Berdasarkan hasil penelusuran, kejadian bermula pada Kamis, 12 Maret 2026 sekitar pukul 13.00 WITA saat DR menyewa kendaraan.

"Setelah menerima kendaraan tersebut, DR sempat berkeliling di kawasan Canggu dengan didampingi pihak rent car yang duduk di bangku penumpang," kata Adi.

Selanjutnya kata Adi, pada malam harinya sekitar pukul 23.00 WITA, DR kemudian menuju kawasan Nusa Dua seorang diri.

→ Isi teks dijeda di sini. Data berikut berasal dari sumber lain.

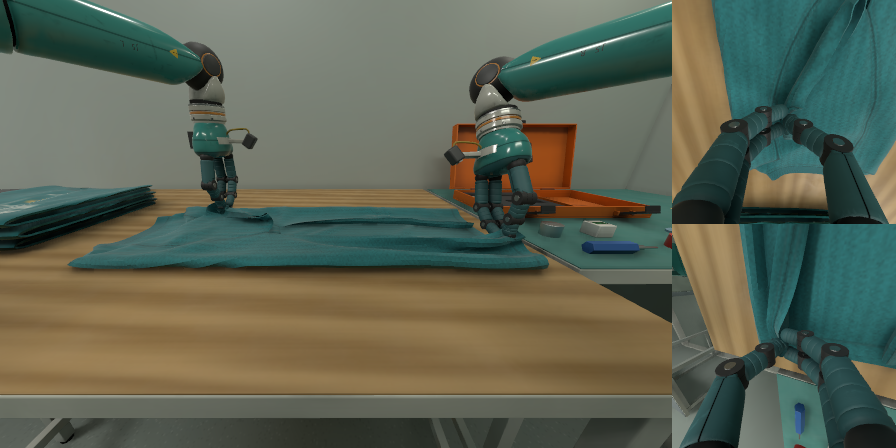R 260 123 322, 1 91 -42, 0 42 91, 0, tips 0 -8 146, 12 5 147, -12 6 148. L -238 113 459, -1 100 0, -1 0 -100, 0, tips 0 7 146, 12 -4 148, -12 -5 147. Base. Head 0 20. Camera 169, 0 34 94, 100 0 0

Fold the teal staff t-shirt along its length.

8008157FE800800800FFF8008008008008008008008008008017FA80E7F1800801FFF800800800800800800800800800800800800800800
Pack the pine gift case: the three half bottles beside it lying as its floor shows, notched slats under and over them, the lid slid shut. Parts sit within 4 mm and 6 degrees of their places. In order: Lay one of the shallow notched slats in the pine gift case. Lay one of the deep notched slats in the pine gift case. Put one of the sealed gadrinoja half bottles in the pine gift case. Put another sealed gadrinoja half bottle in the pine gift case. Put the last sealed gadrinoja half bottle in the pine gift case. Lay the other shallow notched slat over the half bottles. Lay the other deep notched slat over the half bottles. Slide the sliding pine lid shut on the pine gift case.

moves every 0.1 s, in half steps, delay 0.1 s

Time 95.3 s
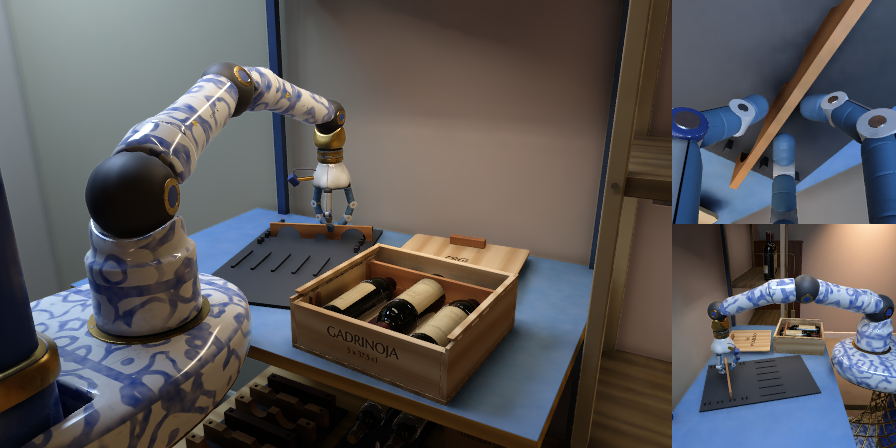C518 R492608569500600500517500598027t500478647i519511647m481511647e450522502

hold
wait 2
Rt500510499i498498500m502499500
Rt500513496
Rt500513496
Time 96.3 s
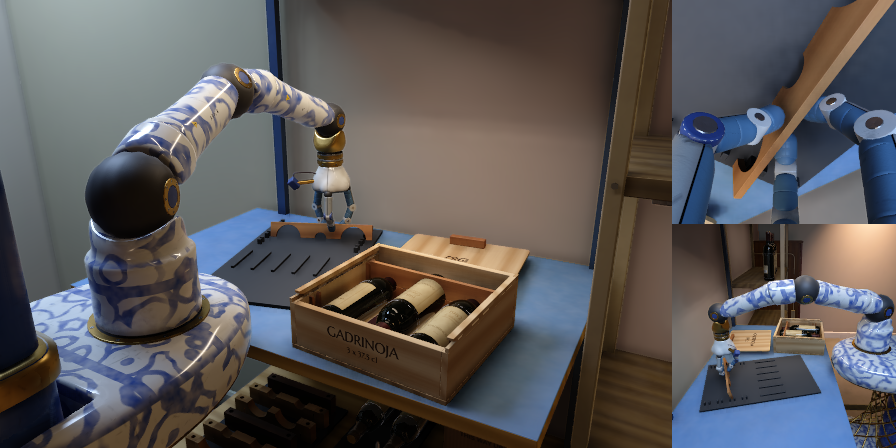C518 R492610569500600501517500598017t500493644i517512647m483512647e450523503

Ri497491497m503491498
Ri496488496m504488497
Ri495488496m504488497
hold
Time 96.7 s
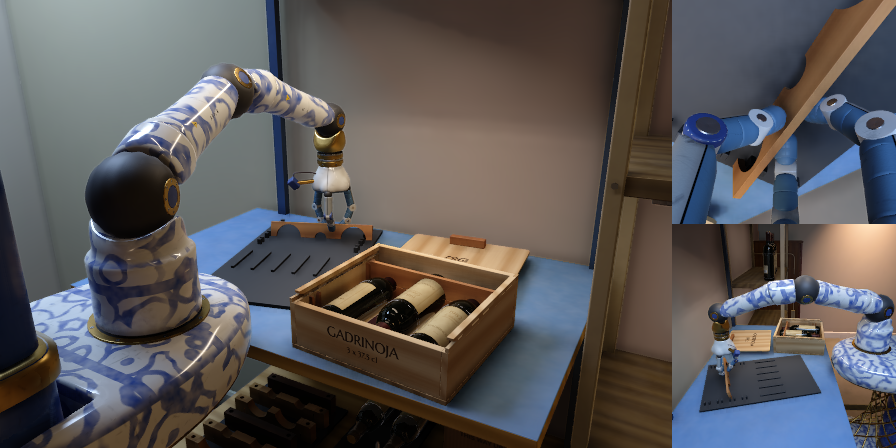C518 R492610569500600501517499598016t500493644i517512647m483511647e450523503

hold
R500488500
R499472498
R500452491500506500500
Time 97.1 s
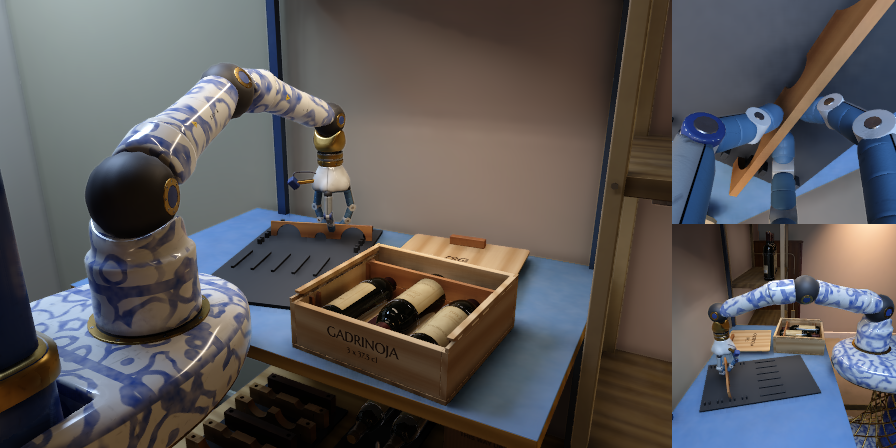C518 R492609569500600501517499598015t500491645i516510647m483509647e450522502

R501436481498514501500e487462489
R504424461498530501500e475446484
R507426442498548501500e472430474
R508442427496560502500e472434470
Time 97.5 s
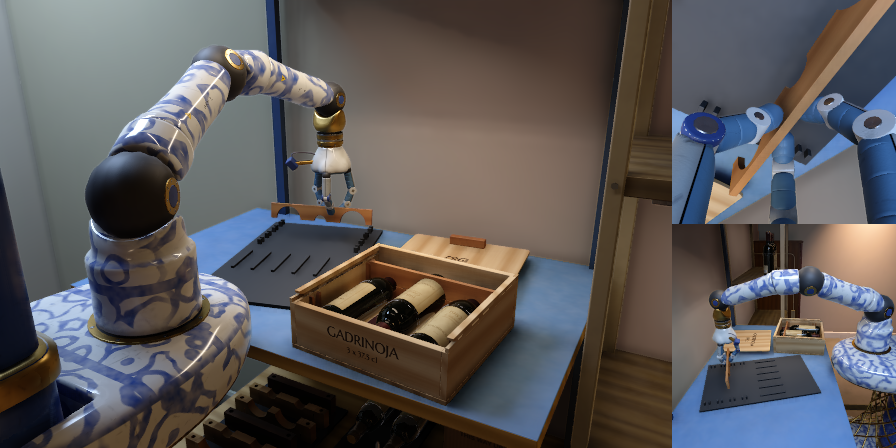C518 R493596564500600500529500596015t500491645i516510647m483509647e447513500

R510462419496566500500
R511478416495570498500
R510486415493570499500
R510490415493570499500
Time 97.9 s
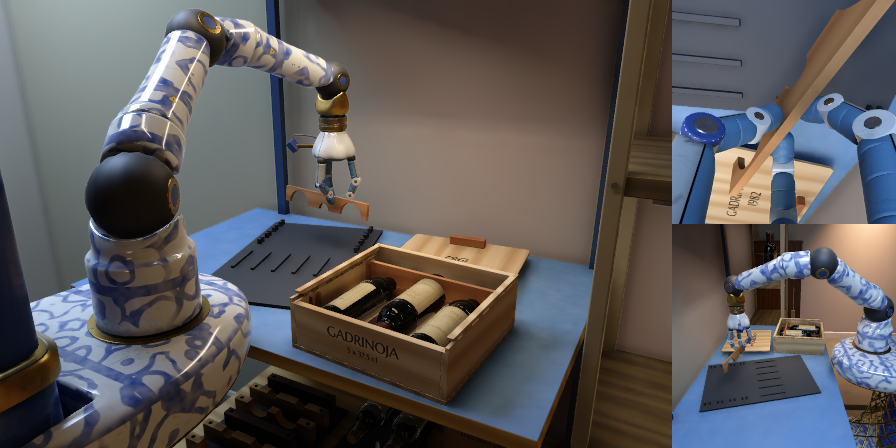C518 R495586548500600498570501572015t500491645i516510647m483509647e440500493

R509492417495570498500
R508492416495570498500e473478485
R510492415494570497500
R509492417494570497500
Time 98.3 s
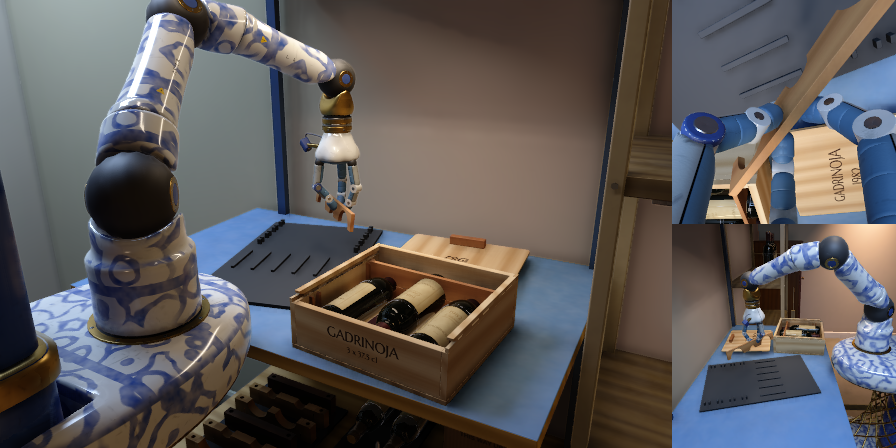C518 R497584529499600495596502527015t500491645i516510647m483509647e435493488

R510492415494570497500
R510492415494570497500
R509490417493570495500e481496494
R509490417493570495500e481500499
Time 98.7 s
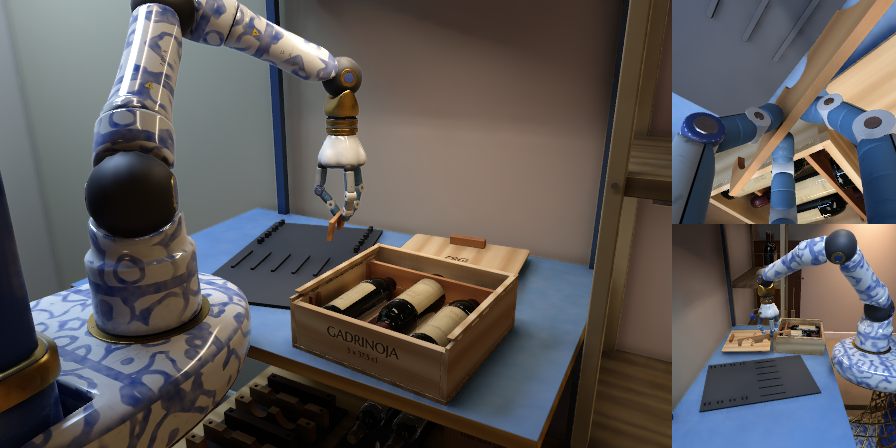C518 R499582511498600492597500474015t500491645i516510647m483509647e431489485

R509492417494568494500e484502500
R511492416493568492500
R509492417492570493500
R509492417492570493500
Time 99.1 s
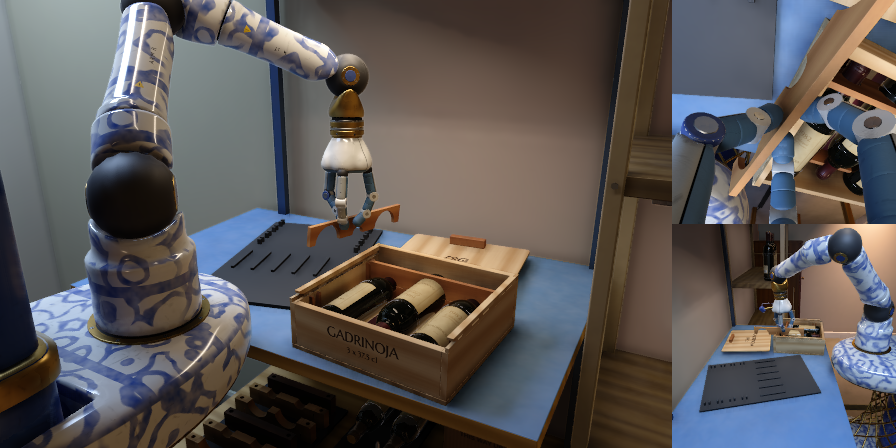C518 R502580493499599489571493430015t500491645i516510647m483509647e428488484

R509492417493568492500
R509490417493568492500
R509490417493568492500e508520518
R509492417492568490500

Sesampainya di persimpangan Jalan Pratama Nusa Dua dan melihat kondisi jalan yang relatif sepi, yang bersangkutan melakukan aksi drift di persimpangan tersebut sebanyak dua kali.

Tidak lama berselang, video aksi tersebut pun viral di media sosial dan menjadi perhatian masyarakat.

"Menindaklanjuti hal tersebut, Satlantas Polresta Denpasar segera melakukan serangkaian langkah cepat, mulai dari mengidentifikasi pengendara dan pemilik kendaraan, mendatangi alamat penyedia jasa rent car, hingga memanggil pengemudi WNA tersebut untuk dimintai keterangan di Kantor Satlantas Polresta Denpasar," katanya.

Selain ditilang, pengendara juga diminta membuat video klarifikasi yang berisi permohonan maaf kepada masyarakat atas tindakannya yang membahayakan pengguna jalan.

Kasi Humas Polresta Denpasar Adi Saputra menjelaskan pihak kepolisian tidak akan mentolerir setiap bentuk pelanggaran lalu lintas yang dapat membahayakan keselamatan pengguna jalan lainnya.

“Polresta Denpasar melalui Satlantas akan menindak tegas setiap pelanggaran lalu lintas, termasuk yang dilakukan oleh Warga Negara Asing. Hal ini sebagai bentuk komitmen kami dalam menjaga keamanan, keselamatan, ketertiban, dan kelancaran lalu lintas di wilayah hukum Polresta Denpasar,” katanya.

Ia juga mengimbau seluruh masyarakat maupun wisatawan yang berada di Bali agar selalu mematuhi aturan lalu lintas serta mengutamakan keselamatan saat berkendara di jalan raya.